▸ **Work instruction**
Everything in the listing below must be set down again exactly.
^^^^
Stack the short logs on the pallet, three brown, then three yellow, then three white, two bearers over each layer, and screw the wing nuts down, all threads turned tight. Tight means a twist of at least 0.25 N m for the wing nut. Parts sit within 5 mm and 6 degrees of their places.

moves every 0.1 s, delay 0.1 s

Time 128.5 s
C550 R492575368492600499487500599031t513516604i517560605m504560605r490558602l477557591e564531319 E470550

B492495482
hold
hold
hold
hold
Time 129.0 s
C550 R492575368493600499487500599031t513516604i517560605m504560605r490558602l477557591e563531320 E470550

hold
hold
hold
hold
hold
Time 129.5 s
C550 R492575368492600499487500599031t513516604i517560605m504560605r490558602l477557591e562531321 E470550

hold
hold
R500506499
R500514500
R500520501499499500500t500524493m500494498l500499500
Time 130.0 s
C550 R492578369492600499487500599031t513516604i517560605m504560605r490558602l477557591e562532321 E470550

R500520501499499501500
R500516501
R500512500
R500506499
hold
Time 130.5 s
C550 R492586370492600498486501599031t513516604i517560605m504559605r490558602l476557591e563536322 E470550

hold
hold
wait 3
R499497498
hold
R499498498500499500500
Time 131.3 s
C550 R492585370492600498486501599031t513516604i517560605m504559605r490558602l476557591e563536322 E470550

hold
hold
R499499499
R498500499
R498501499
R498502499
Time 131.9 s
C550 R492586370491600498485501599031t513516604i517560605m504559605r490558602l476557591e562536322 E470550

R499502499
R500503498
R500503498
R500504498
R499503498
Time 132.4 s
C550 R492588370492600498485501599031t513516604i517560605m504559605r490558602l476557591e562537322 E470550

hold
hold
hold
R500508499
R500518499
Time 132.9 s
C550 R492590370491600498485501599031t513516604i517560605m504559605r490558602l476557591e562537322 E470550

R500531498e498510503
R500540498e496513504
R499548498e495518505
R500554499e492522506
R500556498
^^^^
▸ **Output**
Stack the short logs on the pallet, three brown, then three yellow, then three white, two bearers over each layer, and screw the wing nuts down, all threads turned tight. Tight means a twist of at least 0.25 N m for the wing nut. Parts sit within 5 mm and 6 degrees of their places.

moves every 0.1 s, delay 0.1 s

Time 128.5 s
C550 R492575368492600499487500599031t513516604i517560605m504560605r490558602l477557591e564531319 E470550

B492495482
hold
hold
hold
hold
Time 129.0 s
C550 R492575368493600499487500599031t513516604i517560605m504560605r490558602l477557591e563531320 E470550

hold
hold
hold
hold
hold
Time 129.5 s
C550 R492575368492600499487500599031t513516604i517560605m504560605r490558602l477557591e562531321 E470550

hold
hold
R500506499
R500514500
R500520501499499500500t500524493m500494498l500499500
Time 130.0 s
C550 R492578369492600499487500599031t513516604i517560605m504560605r490558602l477557591e562532321 E470550

R500520501499499501500
R500516501
R500512500
R500506499
hold
Time 130.5 s
C550 R492586370492600498486501599031t513516604i517560605m504559605r490558602l476557591e563536322 E470550

hold
hold
wait 3
R499497498
hold
R499498498500499500500
Time 131.3 s
C550 R492585370492600498486501599031t513516604i517560605m504559605r490558602l476557591e563536322 E470550

hold
hold
R499499499
R498500499
R498501499
R498502499
Time 131.9 s
C550 R492586370491600498485501599031t513516604i517560605m504559605r490558602l476557591e562536322 E470550

R499502499
R500503498
R500503498
R500504498
R499503498
Time 132.4 s
C550 R492588370492600498485501599031t513516604i517560605m504559605r490558602l476557591e562537322 E470550

hold
hold
hold
R500508499
R500518499
Time 132.9 s
C550 R492590370491600498485501599031t513516604i517560605m504559605r490558602l476557591e562537322 E470550

R500531498e498510503
R500540498e496513504
R499548498e495518505
R500554499e492522506
R500556498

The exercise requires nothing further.